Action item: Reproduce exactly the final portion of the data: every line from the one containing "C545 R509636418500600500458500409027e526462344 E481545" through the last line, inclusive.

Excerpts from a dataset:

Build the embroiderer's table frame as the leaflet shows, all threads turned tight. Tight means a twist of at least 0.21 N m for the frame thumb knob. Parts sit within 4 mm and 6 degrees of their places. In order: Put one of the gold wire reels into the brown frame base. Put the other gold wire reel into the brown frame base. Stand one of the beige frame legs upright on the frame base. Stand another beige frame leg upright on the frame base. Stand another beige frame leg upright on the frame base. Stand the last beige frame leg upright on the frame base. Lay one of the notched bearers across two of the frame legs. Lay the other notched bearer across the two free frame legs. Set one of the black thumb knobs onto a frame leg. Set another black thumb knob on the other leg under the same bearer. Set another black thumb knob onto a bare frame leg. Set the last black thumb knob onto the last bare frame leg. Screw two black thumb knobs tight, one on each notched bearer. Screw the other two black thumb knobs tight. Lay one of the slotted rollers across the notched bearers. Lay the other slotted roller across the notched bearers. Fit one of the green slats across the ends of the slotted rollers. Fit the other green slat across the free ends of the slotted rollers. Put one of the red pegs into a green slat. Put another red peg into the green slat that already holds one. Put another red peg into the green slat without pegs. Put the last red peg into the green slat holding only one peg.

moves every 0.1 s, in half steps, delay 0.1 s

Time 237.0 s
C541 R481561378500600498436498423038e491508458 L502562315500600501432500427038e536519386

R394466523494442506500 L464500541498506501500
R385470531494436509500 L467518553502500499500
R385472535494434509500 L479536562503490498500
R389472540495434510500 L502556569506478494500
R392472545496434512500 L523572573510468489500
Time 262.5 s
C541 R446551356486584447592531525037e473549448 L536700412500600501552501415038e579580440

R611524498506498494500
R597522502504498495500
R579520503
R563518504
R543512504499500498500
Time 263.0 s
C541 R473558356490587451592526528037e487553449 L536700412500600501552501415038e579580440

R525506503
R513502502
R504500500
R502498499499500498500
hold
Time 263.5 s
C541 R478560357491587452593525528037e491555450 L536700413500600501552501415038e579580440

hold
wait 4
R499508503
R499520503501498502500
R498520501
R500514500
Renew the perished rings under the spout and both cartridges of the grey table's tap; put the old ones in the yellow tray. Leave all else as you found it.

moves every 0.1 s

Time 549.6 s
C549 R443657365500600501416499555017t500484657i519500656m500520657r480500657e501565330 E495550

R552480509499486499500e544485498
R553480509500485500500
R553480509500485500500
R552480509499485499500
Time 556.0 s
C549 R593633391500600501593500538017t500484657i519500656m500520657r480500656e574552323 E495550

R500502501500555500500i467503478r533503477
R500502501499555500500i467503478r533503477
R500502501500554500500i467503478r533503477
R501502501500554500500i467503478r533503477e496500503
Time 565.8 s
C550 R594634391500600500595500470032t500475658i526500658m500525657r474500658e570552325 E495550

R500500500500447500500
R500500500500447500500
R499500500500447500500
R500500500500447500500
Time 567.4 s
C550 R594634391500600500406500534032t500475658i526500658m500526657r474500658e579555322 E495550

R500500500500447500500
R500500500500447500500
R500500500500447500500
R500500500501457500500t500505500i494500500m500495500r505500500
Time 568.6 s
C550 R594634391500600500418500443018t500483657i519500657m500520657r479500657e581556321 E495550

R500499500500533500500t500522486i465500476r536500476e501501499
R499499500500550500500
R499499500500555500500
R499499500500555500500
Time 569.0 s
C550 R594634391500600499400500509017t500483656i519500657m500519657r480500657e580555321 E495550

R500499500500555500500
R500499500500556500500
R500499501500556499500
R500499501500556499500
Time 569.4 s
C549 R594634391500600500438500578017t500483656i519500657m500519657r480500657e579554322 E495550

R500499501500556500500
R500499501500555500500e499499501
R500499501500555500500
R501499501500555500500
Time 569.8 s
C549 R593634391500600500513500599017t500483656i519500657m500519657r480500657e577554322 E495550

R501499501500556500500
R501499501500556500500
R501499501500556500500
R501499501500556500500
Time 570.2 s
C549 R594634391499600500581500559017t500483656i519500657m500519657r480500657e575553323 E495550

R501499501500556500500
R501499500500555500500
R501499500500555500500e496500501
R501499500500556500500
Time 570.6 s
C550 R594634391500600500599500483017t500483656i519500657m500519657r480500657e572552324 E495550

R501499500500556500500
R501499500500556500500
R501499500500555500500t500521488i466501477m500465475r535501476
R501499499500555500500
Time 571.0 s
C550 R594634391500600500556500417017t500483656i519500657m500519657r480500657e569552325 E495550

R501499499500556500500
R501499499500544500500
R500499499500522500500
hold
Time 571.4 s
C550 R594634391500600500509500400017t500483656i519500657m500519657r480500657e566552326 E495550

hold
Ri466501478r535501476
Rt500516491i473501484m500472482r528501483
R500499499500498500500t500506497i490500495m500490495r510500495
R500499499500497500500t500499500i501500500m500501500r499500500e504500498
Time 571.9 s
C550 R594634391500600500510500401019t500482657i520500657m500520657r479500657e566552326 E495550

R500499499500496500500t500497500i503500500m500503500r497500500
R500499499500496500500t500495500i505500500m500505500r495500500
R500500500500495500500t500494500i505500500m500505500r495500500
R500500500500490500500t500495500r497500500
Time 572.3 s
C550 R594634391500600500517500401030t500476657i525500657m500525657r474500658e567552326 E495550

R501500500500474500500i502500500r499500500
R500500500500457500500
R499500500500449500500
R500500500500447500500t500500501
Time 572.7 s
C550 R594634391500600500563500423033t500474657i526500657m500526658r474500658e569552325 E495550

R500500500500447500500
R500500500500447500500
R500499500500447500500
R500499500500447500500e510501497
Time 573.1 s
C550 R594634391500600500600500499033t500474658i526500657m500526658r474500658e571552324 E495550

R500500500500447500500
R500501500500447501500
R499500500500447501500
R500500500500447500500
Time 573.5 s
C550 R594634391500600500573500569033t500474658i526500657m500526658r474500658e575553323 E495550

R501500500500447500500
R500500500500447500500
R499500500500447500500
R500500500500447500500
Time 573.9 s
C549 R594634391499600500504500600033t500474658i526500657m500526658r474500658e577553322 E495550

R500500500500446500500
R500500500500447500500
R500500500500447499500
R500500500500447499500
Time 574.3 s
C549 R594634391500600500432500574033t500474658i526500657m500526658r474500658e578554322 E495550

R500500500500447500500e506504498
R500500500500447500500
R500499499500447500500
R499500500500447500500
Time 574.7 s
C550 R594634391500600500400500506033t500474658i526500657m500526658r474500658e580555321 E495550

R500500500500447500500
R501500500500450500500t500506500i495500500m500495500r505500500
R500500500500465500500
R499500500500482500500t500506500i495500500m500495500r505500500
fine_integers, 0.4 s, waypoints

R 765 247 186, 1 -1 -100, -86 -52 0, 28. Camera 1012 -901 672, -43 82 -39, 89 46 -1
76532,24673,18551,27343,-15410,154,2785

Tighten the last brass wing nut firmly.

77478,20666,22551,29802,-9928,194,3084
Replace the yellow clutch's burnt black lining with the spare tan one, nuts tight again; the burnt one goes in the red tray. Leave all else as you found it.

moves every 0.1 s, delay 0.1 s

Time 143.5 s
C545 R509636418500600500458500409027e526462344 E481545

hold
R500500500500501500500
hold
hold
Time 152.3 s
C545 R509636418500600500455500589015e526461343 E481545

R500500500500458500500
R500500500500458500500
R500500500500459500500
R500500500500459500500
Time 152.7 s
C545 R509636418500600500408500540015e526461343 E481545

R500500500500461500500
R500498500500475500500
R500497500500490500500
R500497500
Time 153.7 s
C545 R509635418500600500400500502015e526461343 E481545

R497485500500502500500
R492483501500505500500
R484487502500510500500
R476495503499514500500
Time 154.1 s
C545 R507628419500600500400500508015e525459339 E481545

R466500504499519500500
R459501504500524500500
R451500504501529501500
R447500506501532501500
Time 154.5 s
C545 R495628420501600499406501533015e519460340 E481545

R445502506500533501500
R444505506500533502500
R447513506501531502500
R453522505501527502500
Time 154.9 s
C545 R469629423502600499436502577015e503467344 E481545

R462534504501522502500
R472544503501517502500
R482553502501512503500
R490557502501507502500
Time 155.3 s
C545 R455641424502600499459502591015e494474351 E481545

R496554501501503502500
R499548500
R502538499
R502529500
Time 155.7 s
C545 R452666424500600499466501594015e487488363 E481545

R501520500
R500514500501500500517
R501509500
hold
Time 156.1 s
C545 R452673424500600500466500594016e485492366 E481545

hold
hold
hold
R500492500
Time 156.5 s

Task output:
C545 R509636418500600500458500409027e526462344 E481545

hold
R500500500500501500500
hold
hold
Time 152.3 s
C545 R509636418500600500455500589015e526461343 E481545

R500500500500458500500
R500500500500458500500
R500500500500459500500
R500500500500459500500
Time 152.7 s
C545 R509636418500600500408500540015e526461343 E481545

R500500500500461500500
R500498500500475500500
R500497500500490500500
R500497500
Time 153.7 s
C545 R509635418500600500400500502015e526461343 E481545

R497485500500502500500
R492483501500505500500
R484487502500510500500
R476495503499514500500
Time 154.1 s
C545 R507628419500600500400500508015e525459339 E481545

R466500504499519500500
R459501504500524500500
R451500504501529501500
R447500506501532501500
Time 154.5 s
C545 R495628420501600499406501533015e519460340 E481545

R445502506500533501500
R444505506500533502500
R447513506501531502500
R453522505501527502500
Time 154.9 s
C545 R469629423502600499436502577015e503467344 E481545

R462534504501522502500
R472544503501517502500
R482553502501512503500
R490557502501507502500
Time 155.3 s
C545 R455641424502600499459502591015e494474351 E481545

R496554501501503502500
R499548500
R502538499
R502529500
Time 155.7 s
C545 R452666424500600499466501594015e487488363 E481545

R501520500
R500514500501500500517
R501509500
hold
Time 156.1 s
C545 R452673424500600500466500594016e485492366 E481545

hold
hold
hold
R500492500
Time 156.5 s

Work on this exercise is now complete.